OCR4all / LAREX

A semi-automatic open-source tool for Layout Analysis and Region EXtraction on early printed books.
MIT License
179 stars 33 forks source link

Opening tif returns Error code: 500 #216

Closed helkejaa closed 3 years ago

helkejaa commented 3 years ago

Opening a book which contains at least one tif file results in error code 500. I'm quite unsure whether this is a feature of the system or a problem in my own system. Opening png or jpg works fine. For comparison (although possibly not comparable feature), having an xml corresponding a picture file in alto format results in the book opening but with buffering sign on the relevant picture (that is, book opens, no 500).

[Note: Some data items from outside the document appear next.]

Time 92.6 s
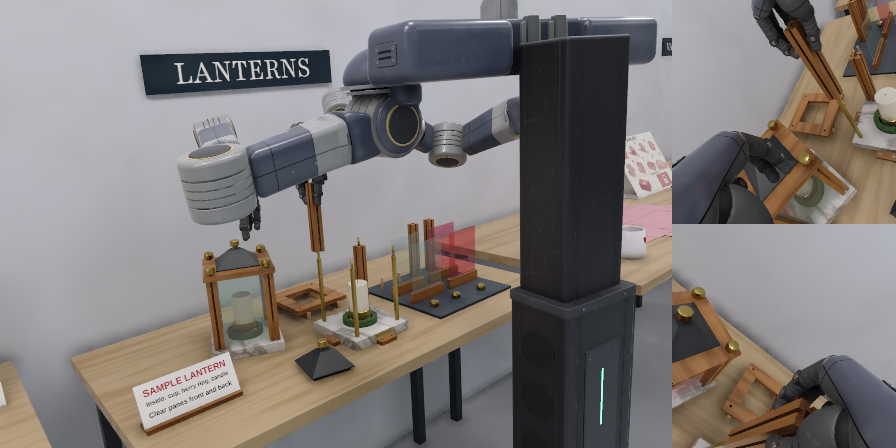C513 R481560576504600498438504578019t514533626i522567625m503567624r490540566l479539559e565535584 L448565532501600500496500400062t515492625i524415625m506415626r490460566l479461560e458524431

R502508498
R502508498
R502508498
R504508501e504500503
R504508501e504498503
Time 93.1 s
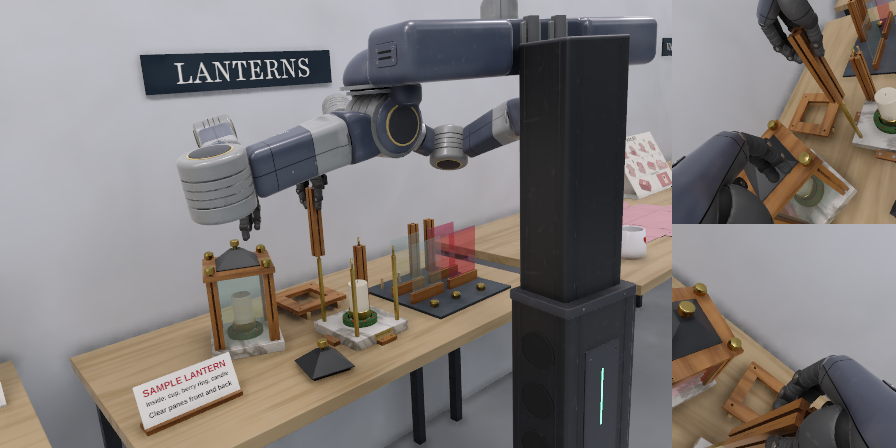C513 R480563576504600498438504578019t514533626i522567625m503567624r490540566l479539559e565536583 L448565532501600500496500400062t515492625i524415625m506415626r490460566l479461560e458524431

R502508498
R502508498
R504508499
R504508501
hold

Otherwise I love the system. Handling tifs should be relevant since the format is widely used in various scanning and photo equipment.

maxnth commented 3 years ago

I'm quite unsure whether this is a feature of the system or a problem in my own system

It's indeed a problem with LAREX, I was able to reproduce it as well. This is most likely happening because ImageIO for Java 8 doesn't natively support reading TIFF files. Starting with Java 9 TIFF support was added but as we're most likely going to migrate from Java 8 to Java 17 sometime in the future (so jumping to Java 9 isn't really a viable option for us). I'll look into adding TIFF support some other way (e.g. using JAI) for the upcoming release.

having an xml corresponding a picture file in alto format results in the book opening but with buffering sign on the relevant picture

We currently only support PAGE XML so LAREX can't load any annotations from the ALTO file and this leads the infinite buffering sign. Adding some kind of warning in cases like this and the possibility to discard "invalid" XML files in the GUI would probably make sense, we'll look into it.

maxnth commented 3 years ago

TIFF support was added in 1074420a1b2ee6284de45b5ad9e8933832075ecf

maxnth commented 3 years ago

Invalid XML files will now just lead to an error message in the GUI and won't "freeze" LAREX with the infinite buffering icon anymore (added in 4e0208c3de1f08e09e3b3e4e010fce88fe4b42e0)